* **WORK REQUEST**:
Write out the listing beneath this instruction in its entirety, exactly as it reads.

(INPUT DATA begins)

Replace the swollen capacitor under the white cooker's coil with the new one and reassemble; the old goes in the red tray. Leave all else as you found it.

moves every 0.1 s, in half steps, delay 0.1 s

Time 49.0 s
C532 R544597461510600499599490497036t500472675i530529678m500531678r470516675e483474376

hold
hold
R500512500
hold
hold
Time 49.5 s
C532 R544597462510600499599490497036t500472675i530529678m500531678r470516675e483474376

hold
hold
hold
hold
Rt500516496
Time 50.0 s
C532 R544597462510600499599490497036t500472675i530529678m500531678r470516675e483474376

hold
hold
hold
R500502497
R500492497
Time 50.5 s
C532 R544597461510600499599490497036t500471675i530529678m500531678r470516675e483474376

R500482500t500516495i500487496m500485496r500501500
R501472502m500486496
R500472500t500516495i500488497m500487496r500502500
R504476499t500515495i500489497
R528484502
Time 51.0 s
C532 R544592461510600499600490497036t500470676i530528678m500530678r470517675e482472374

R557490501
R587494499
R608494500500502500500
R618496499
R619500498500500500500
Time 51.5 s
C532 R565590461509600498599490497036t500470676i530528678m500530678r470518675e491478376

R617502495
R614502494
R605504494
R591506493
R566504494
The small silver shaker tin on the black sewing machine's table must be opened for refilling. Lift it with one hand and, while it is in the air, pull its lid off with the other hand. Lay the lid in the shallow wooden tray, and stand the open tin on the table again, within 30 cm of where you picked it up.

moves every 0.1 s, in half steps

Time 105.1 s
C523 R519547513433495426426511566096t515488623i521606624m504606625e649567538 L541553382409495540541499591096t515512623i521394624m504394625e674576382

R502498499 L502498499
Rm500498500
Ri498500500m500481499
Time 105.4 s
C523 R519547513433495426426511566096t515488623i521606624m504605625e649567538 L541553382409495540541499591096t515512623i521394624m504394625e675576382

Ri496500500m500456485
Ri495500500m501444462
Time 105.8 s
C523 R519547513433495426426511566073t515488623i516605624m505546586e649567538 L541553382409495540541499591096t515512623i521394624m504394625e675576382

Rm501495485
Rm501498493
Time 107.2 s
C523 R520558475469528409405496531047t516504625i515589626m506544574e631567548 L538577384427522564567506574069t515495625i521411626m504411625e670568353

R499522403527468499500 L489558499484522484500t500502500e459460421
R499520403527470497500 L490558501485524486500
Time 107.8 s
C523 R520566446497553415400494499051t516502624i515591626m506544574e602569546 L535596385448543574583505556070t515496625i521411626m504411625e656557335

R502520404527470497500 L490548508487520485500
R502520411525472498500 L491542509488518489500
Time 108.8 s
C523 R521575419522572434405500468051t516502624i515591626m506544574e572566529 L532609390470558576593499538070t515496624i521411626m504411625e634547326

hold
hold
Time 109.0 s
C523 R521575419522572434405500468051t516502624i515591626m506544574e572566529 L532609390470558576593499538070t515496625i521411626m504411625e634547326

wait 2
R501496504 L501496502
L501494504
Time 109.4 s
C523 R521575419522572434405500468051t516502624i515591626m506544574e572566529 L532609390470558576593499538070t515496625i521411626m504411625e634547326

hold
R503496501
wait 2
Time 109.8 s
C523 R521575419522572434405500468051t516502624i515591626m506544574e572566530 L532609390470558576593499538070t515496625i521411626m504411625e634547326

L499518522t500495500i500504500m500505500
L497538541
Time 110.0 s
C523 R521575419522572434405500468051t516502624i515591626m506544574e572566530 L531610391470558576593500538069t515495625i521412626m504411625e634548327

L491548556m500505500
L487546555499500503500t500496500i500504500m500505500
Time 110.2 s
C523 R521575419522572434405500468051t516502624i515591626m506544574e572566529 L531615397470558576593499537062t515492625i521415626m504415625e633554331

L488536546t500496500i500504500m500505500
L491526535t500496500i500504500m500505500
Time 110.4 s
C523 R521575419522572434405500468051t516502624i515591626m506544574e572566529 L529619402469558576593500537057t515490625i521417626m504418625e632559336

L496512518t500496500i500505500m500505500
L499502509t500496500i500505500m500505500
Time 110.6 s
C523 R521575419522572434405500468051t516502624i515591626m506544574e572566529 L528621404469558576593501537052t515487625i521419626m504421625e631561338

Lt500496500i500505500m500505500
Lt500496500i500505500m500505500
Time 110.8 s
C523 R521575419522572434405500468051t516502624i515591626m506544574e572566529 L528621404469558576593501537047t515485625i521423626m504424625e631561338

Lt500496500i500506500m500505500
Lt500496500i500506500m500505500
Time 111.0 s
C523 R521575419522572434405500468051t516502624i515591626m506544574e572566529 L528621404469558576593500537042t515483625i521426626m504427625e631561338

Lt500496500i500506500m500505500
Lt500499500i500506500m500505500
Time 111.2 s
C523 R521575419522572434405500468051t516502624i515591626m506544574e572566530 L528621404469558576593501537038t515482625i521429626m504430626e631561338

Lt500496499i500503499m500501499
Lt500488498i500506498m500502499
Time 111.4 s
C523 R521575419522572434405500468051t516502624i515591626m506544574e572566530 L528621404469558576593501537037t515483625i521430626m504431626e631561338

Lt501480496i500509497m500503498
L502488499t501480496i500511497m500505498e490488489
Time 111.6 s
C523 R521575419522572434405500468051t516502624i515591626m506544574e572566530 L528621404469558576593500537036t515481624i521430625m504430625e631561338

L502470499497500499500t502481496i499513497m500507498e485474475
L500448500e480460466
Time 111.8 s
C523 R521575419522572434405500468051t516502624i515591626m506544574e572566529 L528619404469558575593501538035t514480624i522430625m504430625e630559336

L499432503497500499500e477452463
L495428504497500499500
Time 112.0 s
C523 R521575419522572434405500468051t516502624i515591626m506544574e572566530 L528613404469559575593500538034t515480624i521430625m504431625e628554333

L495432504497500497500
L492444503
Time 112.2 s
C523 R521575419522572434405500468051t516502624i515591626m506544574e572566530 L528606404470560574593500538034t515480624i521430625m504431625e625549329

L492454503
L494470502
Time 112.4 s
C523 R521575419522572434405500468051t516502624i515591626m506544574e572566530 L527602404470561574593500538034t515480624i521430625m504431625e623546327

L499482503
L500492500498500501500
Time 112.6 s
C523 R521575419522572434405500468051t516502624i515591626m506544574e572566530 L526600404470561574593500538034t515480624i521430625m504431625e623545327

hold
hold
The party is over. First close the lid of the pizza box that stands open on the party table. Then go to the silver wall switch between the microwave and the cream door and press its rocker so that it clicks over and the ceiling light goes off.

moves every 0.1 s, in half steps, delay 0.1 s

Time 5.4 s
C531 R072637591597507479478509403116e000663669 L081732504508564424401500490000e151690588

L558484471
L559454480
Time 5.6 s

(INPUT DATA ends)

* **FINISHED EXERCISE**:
Replace the swollen capacitor under the white cooker's coil with the new one and reassemble; the old goes in the red tray. Leave all else as you found it.

moves every 0.1 s, in half steps, delay 0.1 s

Time 49.0 s
C532 R544597461510600499599490497036t500472675i530529678m500531678r470516675e483474376

hold
hold
R500512500
hold
hold
Time 49.5 s
C532 R544597462510600499599490497036t500472675i530529678m500531678r470516675e483474376

hold
hold
hold
hold
Rt500516496
Time 50.0 s
C532 R544597462510600499599490497036t500472675i530529678m500531678r470516675e483474376

hold
hold
hold
R500502497
R500492497
Time 50.5 s
C532 R544597461510600499599490497036t500471675i530529678m500531678r470516675e483474376

R500482500t500516495i500487496m500485496r500501500
R501472502m500486496
R500472500t500516495i500488497m500487496r500502500
R504476499t500515495i500489497
R528484502
Time 51.0 s
C532 R544592461510600499600490497036t500470676i530528678m500530678r470517675e482472374

R557490501
R587494499
R608494500500502500500
R618496499
R619500498500500500500
Time 51.5 s
C532 R565590461509600498599490497036t500470676i530528678m500530678r470518675e491478376

R617502495
R614502494
R605504494
R591506493
R566504494
The small silver shaker tin on the black sewing machine's table must be opened for refilling. Lift it with one hand and, while it is in the air, pull its lid off with the other hand. Lay the lid in the shallow wooden tray, and stand the open tin on the table again, within 30 cm of where you picked it up.

moves every 0.1 s, in half steps

Time 105.1 s
C523 R519547513433495426426511566096t515488623i521606624m504606625e649567538 L541553382409495540541499591096t515512623i521394624m504394625e674576382

R502498499 L502498499
Rm500498500
Ri498500500m500481499
Time 105.4 s
C523 R519547513433495426426511566096t515488623i521606624m504605625e649567538 L541553382409495540541499591096t515512623i521394624m504394625e675576382

Ri496500500m500456485
Ri495500500m501444462
Time 105.8 s
C523 R519547513433495426426511566073t515488623i516605624m505546586e649567538 L541553382409495540541499591096t515512623i521394624m504394625e675576382

Rm501495485
Rm501498493
Time 107.2 s
C523 R520558475469528409405496531047t516504625i515589626m506544574e631567548 L538577384427522564567506574069t515495625i521411626m504411625e670568353

R499522403527468499500 L489558499484522484500t500502500e459460421
R499520403527470497500 L490558501485524486500
Time 107.8 s
C523 R520566446497553415400494499051t516502624i515591626m506544574e602569546 L535596385448543574583505556070t515496625i521411626m504411625e656557335

R502520404527470497500 L490548508487520485500
R502520411525472498500 L491542509488518489500
Time 108.8 s
C523 R521575419522572434405500468051t516502624i515591626m506544574e572566529 L532609390470558576593499538070t515496624i521411626m504411625e634547326

hold
hold
Time 109.0 s
C523 R521575419522572434405500468051t516502624i515591626m506544574e572566529 L532609390470558576593499538070t515496625i521411626m504411625e634547326

wait 2
R501496504 L501496502
L501494504
Time 109.4 s
C523 R521575419522572434405500468051t516502624i515591626m506544574e572566529 L532609390470558576593499538070t515496625i521411626m504411625e634547326

hold
R503496501
wait 2
Time 109.8 s
C523 R521575419522572434405500468051t516502624i515591626m506544574e572566530 L532609390470558576593499538070t515496625i521411626m504411625e634547326

L499518522t500495500i500504500m500505500
L497538541
Time 110.0 s
C523 R521575419522572434405500468051t516502624i515591626m506544574e572566530 L531610391470558576593500538069t515495625i521412626m504411625e634548327

L491548556m500505500
L487546555499500503500t500496500i500504500m500505500
Time 110.2 s
C523 R521575419522572434405500468051t516502624i515591626m506544574e572566529 L531615397470558576593499537062t515492625i521415626m504415625e633554331

L488536546t500496500i500504500m500505500
L491526535t500496500i500504500m500505500
Time 110.4 s
C523 R521575419522572434405500468051t516502624i515591626m506544574e572566529 L529619402469558576593500537057t515490625i521417626m504418625e632559336

L496512518t500496500i500505500m500505500
L499502509t500496500i500505500m500505500
Time 110.6 s
C523 R521575419522572434405500468051t516502624i515591626m506544574e572566529 L528621404469558576593501537052t515487625i521419626m504421625e631561338

Lt500496500i500505500m500505500
Lt500496500i500505500m500505500
Time 110.8 s
C523 R521575419522572434405500468051t516502624i515591626m506544574e572566529 L528621404469558576593501537047t515485625i521423626m504424625e631561338

Lt500496500i500506500m500505500
Lt500496500i500506500m500505500
Time 111.0 s
C523 R521575419522572434405500468051t516502624i515591626m506544574e572566529 L528621404469558576593500537042t515483625i521426626m504427625e631561338

Lt500496500i500506500m500505500
Lt500499500i500506500m500505500
Time 111.2 s
C523 R521575419522572434405500468051t516502624i515591626m506544574e572566530 L528621404469558576593501537038t515482625i521429626m504430626e631561338

Lt500496499i500503499m500501499
Lt500488498i500506498m500502499
Time 111.4 s
C523 R521575419522572434405500468051t516502624i515591626m506544574e572566530 L528621404469558576593501537037t515483625i521430626m504431626e631561338

Lt501480496i500509497m500503498
L502488499t501480496i500511497m500505498e490488489
Time 111.6 s
C523 R521575419522572434405500468051t516502624i515591626m506544574e572566530 L528621404469558576593500537036t515481624i521430625m504430625e631561338

L502470499497500499500t502481496i499513497m500507498e485474475
L500448500e480460466
Time 111.8 s
C523 R521575419522572434405500468051t516502624i515591626m506544574e572566529 L528619404469558575593501538035t514480624i522430625m504430625e630559336

L499432503497500499500e477452463
L495428504497500499500
Time 112.0 s
C523 R521575419522572434405500468051t516502624i515591626m506544574e572566530 L528613404469559575593500538034t515480624i521430625m504431625e628554333

L495432504497500497500
L492444503
Time 112.2 s
C523 R521575419522572434405500468051t516502624i515591626m506544574e572566530 L528606404470560574593500538034t515480624i521430625m504431625e625549329

L492454503
L494470502
Time 112.4 s
C523 R521575419522572434405500468051t516502624i515591626m506544574e572566530 L527602404470561574593500538034t515480624i521430625m504431625e623546327

L499482503
L500492500498500501500
Time 112.6 s
C523 R521575419522572434405500468051t516502624i515591626m506544574e572566530 L526600404470561574593500538034t515480624i521430625m504431625e623545327

hold
hold
The party is over. First close the lid of the pizza box that stands open on the party table. Then go to the silver wall switch between the microwave and the cream door and press its rocker so that it clicks over and the ceiling light goes off.

moves every 0.1 s, in half steps, delay 0.1 s

Time 5.4 s
C531 R072637591597507479478509403116e000663669 L081732504508564424401500490000e151690588

L558484471
L559454480
Time 5.6 s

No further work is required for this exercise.